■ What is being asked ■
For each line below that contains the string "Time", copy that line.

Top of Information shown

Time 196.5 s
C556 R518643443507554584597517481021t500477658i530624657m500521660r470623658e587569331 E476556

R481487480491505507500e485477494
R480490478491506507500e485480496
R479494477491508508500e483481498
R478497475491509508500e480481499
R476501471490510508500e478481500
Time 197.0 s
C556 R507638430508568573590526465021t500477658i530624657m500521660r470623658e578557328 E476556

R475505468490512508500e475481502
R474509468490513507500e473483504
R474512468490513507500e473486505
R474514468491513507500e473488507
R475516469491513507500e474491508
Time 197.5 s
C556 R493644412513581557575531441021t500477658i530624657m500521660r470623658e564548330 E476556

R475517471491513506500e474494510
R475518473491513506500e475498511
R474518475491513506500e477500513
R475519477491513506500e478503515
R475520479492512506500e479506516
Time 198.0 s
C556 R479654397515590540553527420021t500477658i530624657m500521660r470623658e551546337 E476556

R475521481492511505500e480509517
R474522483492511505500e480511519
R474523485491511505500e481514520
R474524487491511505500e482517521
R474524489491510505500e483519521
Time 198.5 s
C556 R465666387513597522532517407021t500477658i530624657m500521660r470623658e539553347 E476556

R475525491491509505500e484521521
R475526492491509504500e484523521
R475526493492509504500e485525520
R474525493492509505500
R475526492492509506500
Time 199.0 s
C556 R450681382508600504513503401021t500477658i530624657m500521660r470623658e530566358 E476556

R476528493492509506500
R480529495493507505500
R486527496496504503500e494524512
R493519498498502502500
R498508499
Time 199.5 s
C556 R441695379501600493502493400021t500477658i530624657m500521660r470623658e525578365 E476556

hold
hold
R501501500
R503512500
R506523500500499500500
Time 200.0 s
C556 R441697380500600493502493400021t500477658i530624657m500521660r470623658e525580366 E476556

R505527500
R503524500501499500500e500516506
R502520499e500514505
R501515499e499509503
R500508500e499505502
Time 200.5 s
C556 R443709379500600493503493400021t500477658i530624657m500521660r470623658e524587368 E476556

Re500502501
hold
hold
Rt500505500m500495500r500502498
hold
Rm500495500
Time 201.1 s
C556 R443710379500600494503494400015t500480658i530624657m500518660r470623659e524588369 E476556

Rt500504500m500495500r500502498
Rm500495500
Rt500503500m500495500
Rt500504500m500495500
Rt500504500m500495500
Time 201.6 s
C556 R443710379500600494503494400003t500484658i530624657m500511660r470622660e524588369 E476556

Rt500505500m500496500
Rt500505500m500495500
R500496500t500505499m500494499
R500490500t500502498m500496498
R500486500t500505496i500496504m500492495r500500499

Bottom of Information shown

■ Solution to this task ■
Time 196.5 s
Time 197.0 s
Time 197.5 s
Time 198.0 s
Time 198.5 s
Time 199.0 s
Time 199.5 s
Time 200.0 s
Time 200.5 s
Time 201.1 s
Time 201.6 s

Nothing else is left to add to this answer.